-No puedo jugar con mis amiguitos porque el coronavirus nos tiene alejados, a mi cumpleaños solo vinieron los peluches, también cuando voy para donde está mami, me manda con papá, ¡no es fácil ser un niño!
Tal declaración pudiera servir de introducción para cualquier cuento infantil, sin embargo es la historia de un niño bayamés que, como otros, vive una etapa escolar difícil por la actual pandemia.
¿Protagonistas? La madre Lily, profesora de Cultura Física; Malcolm, el padre, ginecobstetra, y el pequeño Adolfo Gabriel Malcolm Lores, alumno del primero B, en el seminternado bayamés 4 de Abril.

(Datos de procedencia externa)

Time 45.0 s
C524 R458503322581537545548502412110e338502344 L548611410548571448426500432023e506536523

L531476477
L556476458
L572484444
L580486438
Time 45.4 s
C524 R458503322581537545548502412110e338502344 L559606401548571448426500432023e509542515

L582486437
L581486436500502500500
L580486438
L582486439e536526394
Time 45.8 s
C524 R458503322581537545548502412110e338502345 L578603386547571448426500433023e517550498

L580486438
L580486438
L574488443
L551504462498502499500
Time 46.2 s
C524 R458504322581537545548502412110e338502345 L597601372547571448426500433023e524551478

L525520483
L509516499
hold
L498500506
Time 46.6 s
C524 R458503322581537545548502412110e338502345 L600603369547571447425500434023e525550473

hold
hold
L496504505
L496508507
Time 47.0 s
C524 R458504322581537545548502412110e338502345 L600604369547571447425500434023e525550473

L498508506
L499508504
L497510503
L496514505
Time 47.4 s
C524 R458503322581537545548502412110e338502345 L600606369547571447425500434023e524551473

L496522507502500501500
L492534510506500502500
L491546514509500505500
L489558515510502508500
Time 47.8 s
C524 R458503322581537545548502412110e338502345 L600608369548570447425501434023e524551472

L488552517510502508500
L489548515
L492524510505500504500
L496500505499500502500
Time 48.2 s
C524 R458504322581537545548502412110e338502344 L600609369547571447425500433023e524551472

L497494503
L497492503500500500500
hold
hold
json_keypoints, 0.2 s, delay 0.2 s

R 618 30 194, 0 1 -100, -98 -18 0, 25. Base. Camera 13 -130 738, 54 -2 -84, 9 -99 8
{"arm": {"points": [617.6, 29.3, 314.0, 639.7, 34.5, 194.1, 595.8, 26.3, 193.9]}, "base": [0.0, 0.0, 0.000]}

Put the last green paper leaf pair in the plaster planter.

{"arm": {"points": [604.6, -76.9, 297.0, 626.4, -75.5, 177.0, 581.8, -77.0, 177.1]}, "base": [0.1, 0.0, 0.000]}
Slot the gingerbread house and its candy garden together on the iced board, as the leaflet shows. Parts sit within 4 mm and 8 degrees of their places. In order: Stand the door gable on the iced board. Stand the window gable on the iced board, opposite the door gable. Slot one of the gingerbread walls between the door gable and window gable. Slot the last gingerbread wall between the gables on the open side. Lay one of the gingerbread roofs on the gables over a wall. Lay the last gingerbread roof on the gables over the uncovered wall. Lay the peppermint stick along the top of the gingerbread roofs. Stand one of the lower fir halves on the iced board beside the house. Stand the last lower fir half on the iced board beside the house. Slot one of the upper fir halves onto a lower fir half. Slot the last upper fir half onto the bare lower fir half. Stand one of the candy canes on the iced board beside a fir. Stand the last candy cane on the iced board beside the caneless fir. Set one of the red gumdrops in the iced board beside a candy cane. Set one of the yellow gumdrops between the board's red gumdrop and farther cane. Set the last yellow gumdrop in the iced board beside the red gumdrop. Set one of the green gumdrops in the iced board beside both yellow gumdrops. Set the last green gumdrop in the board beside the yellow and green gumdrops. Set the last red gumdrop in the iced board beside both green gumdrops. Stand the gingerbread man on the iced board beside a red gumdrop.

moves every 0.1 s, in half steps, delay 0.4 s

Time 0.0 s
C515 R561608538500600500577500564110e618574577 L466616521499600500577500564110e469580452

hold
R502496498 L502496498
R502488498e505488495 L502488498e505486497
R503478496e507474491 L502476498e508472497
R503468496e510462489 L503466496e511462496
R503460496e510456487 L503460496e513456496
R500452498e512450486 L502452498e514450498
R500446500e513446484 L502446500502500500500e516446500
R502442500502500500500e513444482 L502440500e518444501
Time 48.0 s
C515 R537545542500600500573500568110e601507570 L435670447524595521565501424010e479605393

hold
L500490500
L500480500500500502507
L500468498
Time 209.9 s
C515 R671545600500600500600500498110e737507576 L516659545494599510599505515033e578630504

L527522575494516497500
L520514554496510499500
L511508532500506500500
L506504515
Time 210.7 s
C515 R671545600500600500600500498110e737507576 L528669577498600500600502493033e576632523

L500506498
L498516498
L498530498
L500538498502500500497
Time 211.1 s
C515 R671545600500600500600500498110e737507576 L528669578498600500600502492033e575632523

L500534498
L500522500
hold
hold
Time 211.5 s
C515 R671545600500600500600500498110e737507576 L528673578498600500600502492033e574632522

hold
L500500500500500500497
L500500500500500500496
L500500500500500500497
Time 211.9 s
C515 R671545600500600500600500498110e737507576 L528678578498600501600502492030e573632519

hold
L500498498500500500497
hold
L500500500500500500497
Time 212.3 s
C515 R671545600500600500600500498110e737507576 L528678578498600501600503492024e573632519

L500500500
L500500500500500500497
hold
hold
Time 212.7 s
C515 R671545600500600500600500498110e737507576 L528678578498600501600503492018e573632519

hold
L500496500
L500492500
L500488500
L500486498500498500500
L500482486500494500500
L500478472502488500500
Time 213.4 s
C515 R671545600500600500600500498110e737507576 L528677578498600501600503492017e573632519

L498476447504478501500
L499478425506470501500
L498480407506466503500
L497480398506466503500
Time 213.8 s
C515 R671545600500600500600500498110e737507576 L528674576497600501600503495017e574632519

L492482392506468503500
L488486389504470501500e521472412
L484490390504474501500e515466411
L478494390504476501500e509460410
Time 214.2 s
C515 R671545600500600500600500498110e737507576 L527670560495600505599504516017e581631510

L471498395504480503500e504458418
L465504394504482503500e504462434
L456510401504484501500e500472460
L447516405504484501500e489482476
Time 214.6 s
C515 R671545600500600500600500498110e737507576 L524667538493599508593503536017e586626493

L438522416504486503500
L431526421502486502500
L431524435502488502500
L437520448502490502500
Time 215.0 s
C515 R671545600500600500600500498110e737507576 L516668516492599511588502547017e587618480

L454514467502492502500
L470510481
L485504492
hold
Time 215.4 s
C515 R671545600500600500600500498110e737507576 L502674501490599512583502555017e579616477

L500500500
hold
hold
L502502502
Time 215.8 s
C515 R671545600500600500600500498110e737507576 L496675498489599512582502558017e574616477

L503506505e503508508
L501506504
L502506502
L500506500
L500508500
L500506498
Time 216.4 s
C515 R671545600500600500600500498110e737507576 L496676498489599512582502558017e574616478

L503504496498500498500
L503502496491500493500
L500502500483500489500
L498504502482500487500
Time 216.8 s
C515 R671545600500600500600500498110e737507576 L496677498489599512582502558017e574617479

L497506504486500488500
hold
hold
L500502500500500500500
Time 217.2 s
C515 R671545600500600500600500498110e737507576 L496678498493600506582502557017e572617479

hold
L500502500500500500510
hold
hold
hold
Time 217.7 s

La vida transcurría en la normalidad para la familia Malcolm Lores: los padres marchaban al trabajo y el niño para la escuela, apenas se veían durante el día, hasta que la rutina terminó y entraron en confinamiento por la Covid-19.
Al chico le es ajeno cualquier detalle sobre la pandemia, la corta edad no le permite centrar la atención en materiales televisivos relacionados con el tema, nada comprende de este fenómeno.
La casa le resulta un recinto de monotonía, aunque en los últimos meses comparte más tiempo con sus padres, devenidos ahora maestros y amigos de juegos.
“Inicialmente, lo instruía en cómo regar las plantas, a organizar juguetes… pero nos percatamos de que necesitaba otra ejercitación y le enseñamos a jugar dama, ajedrez, a medir objetos, confeccionar títeres… hasta que se le ocurrió al padre incursionar en la juguetería artesanal y artística”, argumenta la madre.
“Alguien nos regaló un poquito de pegamento y como teníamos cartón pensamos en manualidades interesantes para el pequeño -agregó el padre- lo primero fue hacer un carro grande, le pusimos un sistema de sonido por medio de mi celular y se pasaba largas horas manejando estacionariamente.
“Buscamos en internet tutoriales y utilizando placas desechables construimos una guagua, a partir de ahí fluyeron otros vehículos, hasta completar un parque con más de 15 y un helicóptero.
“La idea nace por el deseo retenido, de haber sido un niño humilde de Bartolomé Masó, hijo número ocho y último de la familia, quien, desde la infancia, quiso tener una rastra y una guagua que nunca pudieron comprarme.
“Para mi sorpresa, la pandemia deparó lo que de pequeño soñé y, además, despertó determinadas habilidades facilitadoras del crecimiento emocional y espiritual, no solo para el niño, sino para los tres.
“Él aprendió a expresar sus emociones y a mostrar el mundo tal como lo percibe, le ayudamos a desarrollar la destreza cognitiva, importante para su futuro.
“Vivimos una experiencia interesante: enriquecimos las relaciones, Adolfo Gabriel se muestra menos rebelde, a veces no lo sentimos y cuando lo buscamos está construyendo con sus bloques de juegos o plasmando ideas sobre el papel con crayolas”, reafirma sonriente la madre.
Este estilo de vida, generado por la pandemia, lejos de cualquier misticismo, alivió las tensiones de la familia, favoreció el tiempo libre, amplió la imaginación, la creatividad y el entusiasmo colectivo, en una especie de viaje al pasado, cuyas enseñanzas serán útiles para toda la vida.